Krannert Institute of Cardiology, Department of Medicine, Indiana University School of Medicine, Indianapolis, Indiana 46202, USA.
Heart Rhythm. 2010 Mar;7(3):305-11. doi: 10.1016/j.hrthm.2009.11.006. Epub 2009 Nov 10.
Re-entry is the most common mechanism of sustained monomorphic ventricular tachycardia (VT) in patients with coronary artery disease and prior myocardial infarction (MI).
This study sought to report the electrophysiological properties of a series of patients with prior MI who underwent radiofrequency ablation (RFA) for VT originating instead from a focal source.
The electrophysiological properties of 46 patients with prior MI (male 89%, age 64.8 +/- 10.2 years) who underwent RFA for sustained VT were studied. A total of 101 VTs were induced (92 [91%] macro-re-entrant VT and 9 [9%] focal VT).
One patient had adenosine-sensitive idiopathic focal VT. The focal VT group had a significantly shorter pre-systolic interval (electrogram to QRS) during VT compared with the macro-re-entrant VT group (36 +/- 17 ms vs. 117 +/- 67 ms, P = .001). The successful ablation sites in the focal VT group also had a significantly lower ratio (in percentage) of electrogram-QRS interval to diastolic interval (VT cycle length - QRS duration) during VT (14 +/- 8%) as compared with macro-re-entrant VTs (48 +/- 30%, P <.001). Focal VTs demonstrated an apparent point source of endocardial activation and could not be entrained, whereas 77% of macro-re-entrant VTs were entrained. Successful ablation sites for focal VT (success rate 100%) were predominantly in the basal half of the left ventricle (75%), whereas only 60% of macro-re-entrant VTs (success rate 90.7%) were basal (P = .01). However, the procedure time, VT cycle length, number of RFA applications required for success, and acute success results were not significantly different in these 2 groups.

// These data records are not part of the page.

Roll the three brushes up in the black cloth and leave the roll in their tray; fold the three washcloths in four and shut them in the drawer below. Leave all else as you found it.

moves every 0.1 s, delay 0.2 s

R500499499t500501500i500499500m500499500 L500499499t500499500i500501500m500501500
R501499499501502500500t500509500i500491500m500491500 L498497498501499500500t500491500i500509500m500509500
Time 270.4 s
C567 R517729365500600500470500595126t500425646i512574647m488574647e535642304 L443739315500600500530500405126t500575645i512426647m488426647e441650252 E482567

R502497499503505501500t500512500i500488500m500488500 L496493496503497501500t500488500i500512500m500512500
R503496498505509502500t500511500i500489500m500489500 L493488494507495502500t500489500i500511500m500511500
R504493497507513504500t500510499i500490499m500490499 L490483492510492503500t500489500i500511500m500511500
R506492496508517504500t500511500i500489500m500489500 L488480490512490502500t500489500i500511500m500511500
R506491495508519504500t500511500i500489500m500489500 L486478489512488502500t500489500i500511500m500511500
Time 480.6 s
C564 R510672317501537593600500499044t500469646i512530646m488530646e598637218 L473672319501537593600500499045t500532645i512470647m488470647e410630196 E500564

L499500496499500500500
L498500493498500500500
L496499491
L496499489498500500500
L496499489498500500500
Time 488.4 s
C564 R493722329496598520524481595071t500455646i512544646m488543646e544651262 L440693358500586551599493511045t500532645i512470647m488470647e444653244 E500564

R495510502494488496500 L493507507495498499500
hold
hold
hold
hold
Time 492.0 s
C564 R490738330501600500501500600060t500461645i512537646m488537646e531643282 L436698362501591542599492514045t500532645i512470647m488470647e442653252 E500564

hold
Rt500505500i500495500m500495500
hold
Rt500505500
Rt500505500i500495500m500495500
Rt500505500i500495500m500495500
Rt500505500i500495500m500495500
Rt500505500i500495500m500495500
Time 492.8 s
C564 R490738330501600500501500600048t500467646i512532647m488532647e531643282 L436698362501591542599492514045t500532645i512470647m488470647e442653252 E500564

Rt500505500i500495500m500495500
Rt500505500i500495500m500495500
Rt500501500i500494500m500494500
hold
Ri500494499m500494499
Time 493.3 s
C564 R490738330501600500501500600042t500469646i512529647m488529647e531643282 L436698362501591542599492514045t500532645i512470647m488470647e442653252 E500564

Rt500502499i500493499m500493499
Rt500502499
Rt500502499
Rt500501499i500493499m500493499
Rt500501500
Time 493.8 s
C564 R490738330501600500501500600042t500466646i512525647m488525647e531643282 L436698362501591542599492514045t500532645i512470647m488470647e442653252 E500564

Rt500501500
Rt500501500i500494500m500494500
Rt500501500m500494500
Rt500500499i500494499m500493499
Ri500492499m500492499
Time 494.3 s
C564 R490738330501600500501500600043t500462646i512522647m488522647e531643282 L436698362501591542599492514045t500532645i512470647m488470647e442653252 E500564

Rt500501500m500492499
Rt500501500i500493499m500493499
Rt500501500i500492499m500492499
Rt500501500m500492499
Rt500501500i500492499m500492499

A focal mechanism is present in up to 9% of VTs in patients with CAD and prior MI that are induced during electrophysiology study for RF ablation. Mechanistic distinction from more typical macro-re-entrant VT in this population is important because ablation site characteristics are very different.
再进入是冠心病和心肌梗死(MI)患者持续性单形性室性心动过速(VT)的最常见机制。
本研究旨在报告一组接受射频消融(RFA)治疗起源于局灶性源的 VT 的 MI 后患者的电生理特性。
研究了 46 例 MI(男性 89%,年龄 64.8+/-10.2 岁)后接受 RFA 治疗持续性 VT 的患者的电生理特性。共诱发 101 次 VT(92[91%]大折返性 VT 和 9[9%]局灶性 VT)。
1 例腺苷敏感特发性局灶性 VT。局灶性 VT 组 VT 时的预收缩间期(心电图至 QRS)明显短于大折返性 VT 组(36+/-17 ms 比 117+/-67 ms,P=0.001)。局灶性 VT 组成功消融部位在 VT 时的心电图-QRS 间期与舒张间期(VT 周期长度-QRS 持续时间)的比值(%)也明显低于大折返性 VT(14+/-8%比 48+/-30%,P<0.001)。局灶性 VT 表现出明显的心内膜激活点源,不能夺获,而 77%的大折返性 VT 可夺获。局灶性 VT 的成功消融部位(成功率 100%)主要位于左心室基底半部(75%),而大折返性 VT 的成功部位(成功率 90.7%)仅为基底(P=0.01)。然而,两组的程序时间、VT 周期长度、成功所需的 RFA 应用次数和急性成功结果均无显著差异。
在接受射频消融治疗的 CAD 和 MI 后患者中,VT 的发生率高达 9%,这是电生理研究中诱导的。在这一人群中,与更典型的大折返性 VT 进行机制区分很重要,因为消融部位的特征非常不同。